Eine durch den Kläger "selbstgeschaffene Gefahr", bei der das realisierte Risiko primär vom eigenwirtschaftlichen Bereich ausgeht, kann grundsätzlich ebenfalls zum Ausschluss des Versicherungsschutzes führen (Knickrehm/Kreikebohm/Waltermann/Holtstraeter, 7. Aufl. 2021, SGB VII § 7 Rn. 6). Diese kann das Gericht aber nicht erkennen. Der Begriff der "selbstgeschaffenen Gefahr" ist nur mit größter Zurückhaltung anzuwenden. Einen Rechtssatz, wonach der Versicherungsschutz entfällt, wenn der Versicherte sich bewusst einer höheren Gefahr aussetzt und dadurch zu Schaden kommt, gibt es nicht. Auch leichtsinniges unbedachtes Verhalten beseitigt den bestehenden sachlichen Zusammenhang zwischen der versicherten Tätigkeit und der Verrichtung zur Zeit des Unfalls nicht (vgl. BSG Urt. vom 12.04.2005, B 2 U 11/04 R, BeckRS 2005, 42455). Unter Umständen realisiert sich andersrum aber eine besondere Betriebsgefahr durch den vom Arbeitgeber zur Verfügung gestellten Pool zur Erfrischung. Ein Versicherter erleidet danach unabhängig von der zur Zeit des Unfalls ausgeübten Verrichtung und der dabei zugrundeliegenden Handlungstendenz einen Arbeitsunfall, wenn der Unfall durch eine spezifische Gefahr verursacht wurde, die der versicherten Tätigkeit aufgrund ihrer besonderen Beziehung zu dieser Gefahr zuzurechnen ist (m. w.

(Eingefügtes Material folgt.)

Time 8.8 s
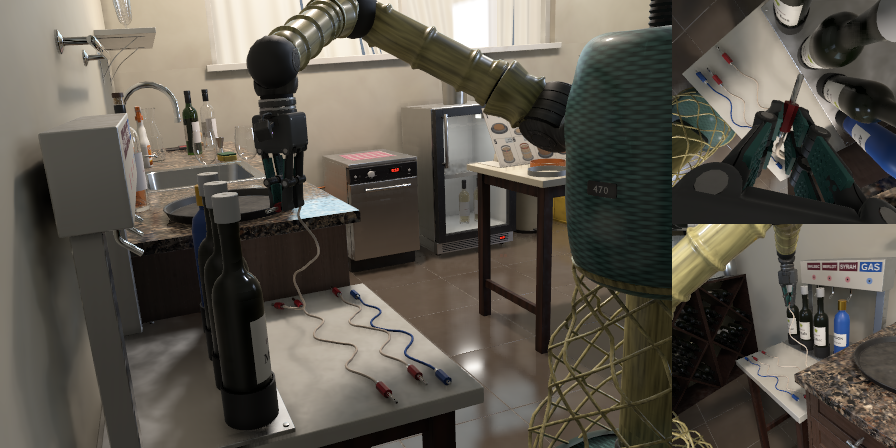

N. BSG, Urteil vom 18.11.2008, B 2 U 31/07 R, juris). Auf die Realisierung einer besonderen Betriebsgefahr kommt es hier allerdings für die Anerkennung eines Versicherungsfalls nicht mehr an, da sich der Versicherungsschutz bereits aus dem Vorliegen aller Merkmale des Arbeitsunfalls (versicherte Tätigkeit, Verrichtung des Versicherten zur Zeit des Unfalls, Unfallereignis, Gesundheitsschaden sowie die jeweiligen Kausalitäten) ergibt.

Nach alledem war der Klage im Hinblick auf die Anerkennung des Ereignisses vom 21.08.2022 als Versicherungsfall stattzugeben. Im Übrigen war die Klage abzuweisen.

Die Kostenentscheidung beruht auf §§ 183, 193 SGG.